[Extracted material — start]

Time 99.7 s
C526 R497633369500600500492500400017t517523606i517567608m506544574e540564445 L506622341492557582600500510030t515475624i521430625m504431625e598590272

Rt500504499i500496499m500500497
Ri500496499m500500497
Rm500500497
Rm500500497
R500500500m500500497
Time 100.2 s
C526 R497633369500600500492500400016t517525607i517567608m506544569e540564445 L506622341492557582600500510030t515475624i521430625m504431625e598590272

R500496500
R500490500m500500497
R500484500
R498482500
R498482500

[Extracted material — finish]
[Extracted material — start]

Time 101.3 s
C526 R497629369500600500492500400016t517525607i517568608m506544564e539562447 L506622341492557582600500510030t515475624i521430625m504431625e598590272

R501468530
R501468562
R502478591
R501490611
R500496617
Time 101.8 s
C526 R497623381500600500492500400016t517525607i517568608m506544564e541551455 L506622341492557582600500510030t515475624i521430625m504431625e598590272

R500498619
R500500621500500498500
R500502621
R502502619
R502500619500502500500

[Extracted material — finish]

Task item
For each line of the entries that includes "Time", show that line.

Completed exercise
Time 99.7 s
Time 100.2 s
Time 101.3 s
Time 101.8 s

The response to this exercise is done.